Java, on the other hand, is a language better suited to production-quality applications. It requires a bigger upfront investment than Perl, essentially because there’s more structure, and that structure pays off down the road for larger, long-lived applications. But these applications are not typically a bunch of scripts strung together (otherwise you really shouldn’t be using Java). The Java libraries that do thrive are usually one of several competing solutions to a smaller, focused problem, not a huge mass of single solutions to a bunch of loosely related problems. BioJava fits more in the latter category.

So, why is BioRuby so far behind? Ruby is a language for programming geeks. People with less programming experience tend not to appreciate Ruby’s pure object-orientedness, its blocks/closures, etc. These features are really more confusing than valuable for your typical bioinformatician. It’s also a relative newcomer to the language scene, and a lot of the documentation is in Japanese.

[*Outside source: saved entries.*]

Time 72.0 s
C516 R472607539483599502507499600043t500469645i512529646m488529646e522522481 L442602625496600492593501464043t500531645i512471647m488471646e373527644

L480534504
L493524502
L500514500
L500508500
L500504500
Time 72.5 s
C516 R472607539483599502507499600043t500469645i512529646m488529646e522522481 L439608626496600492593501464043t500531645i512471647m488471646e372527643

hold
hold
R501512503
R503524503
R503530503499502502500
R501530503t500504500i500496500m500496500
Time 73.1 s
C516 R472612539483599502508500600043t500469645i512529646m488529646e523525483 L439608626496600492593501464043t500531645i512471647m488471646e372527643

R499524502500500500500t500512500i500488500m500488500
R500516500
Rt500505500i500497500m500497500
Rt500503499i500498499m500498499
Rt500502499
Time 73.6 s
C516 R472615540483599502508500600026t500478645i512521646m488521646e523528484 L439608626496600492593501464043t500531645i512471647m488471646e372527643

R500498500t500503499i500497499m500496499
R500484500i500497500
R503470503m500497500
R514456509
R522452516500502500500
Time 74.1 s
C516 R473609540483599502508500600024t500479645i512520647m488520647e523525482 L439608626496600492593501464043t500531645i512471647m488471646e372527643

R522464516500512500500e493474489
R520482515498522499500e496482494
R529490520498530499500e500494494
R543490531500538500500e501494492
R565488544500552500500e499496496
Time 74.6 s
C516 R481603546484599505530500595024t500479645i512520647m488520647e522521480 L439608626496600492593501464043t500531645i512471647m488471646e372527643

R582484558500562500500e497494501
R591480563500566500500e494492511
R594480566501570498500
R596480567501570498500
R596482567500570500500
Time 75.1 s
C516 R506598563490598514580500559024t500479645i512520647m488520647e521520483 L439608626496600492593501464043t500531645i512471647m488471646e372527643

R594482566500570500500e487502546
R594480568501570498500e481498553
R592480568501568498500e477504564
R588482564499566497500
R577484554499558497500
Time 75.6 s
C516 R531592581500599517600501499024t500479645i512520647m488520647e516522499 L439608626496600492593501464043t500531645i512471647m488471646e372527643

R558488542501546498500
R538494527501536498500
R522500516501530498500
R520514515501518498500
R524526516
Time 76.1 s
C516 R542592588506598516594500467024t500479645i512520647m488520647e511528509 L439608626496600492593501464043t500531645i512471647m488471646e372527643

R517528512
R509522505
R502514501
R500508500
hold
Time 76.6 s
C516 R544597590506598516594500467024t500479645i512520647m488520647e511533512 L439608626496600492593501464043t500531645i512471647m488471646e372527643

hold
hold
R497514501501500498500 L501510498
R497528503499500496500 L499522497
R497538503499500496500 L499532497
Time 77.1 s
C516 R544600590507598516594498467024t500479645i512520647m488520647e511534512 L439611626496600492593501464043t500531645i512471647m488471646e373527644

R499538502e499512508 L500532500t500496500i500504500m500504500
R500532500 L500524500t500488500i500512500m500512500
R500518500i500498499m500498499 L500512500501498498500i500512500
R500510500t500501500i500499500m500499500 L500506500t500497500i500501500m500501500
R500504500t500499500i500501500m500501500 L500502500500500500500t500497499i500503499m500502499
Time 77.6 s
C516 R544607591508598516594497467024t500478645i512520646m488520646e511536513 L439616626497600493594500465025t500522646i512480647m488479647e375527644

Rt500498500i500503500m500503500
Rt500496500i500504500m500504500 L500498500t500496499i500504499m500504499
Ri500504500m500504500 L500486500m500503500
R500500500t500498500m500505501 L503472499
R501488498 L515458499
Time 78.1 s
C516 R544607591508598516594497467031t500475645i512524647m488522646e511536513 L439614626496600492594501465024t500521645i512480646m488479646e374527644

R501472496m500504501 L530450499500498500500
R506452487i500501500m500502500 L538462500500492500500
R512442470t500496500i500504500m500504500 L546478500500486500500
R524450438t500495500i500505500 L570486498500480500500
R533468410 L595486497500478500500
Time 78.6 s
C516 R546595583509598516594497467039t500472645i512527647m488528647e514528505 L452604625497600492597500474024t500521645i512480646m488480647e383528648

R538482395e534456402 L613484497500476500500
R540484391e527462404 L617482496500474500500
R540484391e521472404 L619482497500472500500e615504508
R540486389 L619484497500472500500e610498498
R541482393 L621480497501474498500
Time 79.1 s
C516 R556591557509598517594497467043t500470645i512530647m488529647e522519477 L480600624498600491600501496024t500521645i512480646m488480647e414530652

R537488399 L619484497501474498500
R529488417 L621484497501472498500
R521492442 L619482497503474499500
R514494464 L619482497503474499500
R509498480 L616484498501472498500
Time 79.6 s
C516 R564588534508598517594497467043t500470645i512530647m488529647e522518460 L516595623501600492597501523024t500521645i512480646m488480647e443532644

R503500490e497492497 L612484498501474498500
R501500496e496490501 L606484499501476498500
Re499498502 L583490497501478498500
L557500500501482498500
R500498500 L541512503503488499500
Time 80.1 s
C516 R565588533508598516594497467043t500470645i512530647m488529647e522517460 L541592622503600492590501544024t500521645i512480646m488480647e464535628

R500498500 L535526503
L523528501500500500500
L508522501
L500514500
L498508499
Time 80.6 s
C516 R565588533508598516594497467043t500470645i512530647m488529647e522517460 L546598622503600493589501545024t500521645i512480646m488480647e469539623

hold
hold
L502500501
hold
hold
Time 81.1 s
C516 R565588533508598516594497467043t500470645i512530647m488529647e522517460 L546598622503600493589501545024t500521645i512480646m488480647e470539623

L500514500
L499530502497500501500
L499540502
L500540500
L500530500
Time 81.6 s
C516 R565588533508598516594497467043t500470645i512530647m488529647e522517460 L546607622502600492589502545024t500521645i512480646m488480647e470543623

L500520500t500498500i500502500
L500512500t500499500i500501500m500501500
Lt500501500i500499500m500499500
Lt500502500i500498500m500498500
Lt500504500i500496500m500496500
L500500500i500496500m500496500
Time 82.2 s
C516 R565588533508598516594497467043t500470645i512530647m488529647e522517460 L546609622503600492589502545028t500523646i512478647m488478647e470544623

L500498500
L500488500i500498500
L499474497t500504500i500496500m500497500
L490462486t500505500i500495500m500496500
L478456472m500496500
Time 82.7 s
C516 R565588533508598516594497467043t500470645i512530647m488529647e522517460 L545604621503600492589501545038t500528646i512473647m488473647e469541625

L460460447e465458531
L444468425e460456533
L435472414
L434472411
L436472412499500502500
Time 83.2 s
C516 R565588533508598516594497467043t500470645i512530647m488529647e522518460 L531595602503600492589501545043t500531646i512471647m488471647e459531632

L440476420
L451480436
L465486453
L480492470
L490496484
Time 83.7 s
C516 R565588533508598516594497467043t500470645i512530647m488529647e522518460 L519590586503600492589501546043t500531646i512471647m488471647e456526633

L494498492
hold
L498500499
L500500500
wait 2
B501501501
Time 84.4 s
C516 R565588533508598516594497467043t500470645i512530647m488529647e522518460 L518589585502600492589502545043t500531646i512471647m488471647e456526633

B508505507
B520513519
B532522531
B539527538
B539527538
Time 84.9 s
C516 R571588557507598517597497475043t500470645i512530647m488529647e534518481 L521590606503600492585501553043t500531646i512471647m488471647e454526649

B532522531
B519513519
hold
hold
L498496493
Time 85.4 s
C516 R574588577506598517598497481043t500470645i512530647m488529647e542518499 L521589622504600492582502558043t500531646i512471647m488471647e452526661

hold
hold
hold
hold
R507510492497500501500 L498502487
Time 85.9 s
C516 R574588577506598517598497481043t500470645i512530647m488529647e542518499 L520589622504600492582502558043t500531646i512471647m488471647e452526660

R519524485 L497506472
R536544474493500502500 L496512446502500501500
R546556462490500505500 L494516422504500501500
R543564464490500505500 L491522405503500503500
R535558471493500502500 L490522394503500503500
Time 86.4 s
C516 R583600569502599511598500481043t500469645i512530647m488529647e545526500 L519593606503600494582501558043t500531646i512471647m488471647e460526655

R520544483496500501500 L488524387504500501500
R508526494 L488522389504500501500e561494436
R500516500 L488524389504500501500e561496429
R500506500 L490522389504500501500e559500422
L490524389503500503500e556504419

Just in case it needs to be said, there’s nothing wrong with being a bioinformatician with less programming experience. These people are a whole lot better at science than your average Java business software development guru. Everyone has their strengths and their weaknesses.

In a glaring omission, I didn’t even mention BioPython, perhaps the most puzzling second-runner of them all, since it offers a nice compromise between Perl and Ruby, although it isn’t so far behind after all.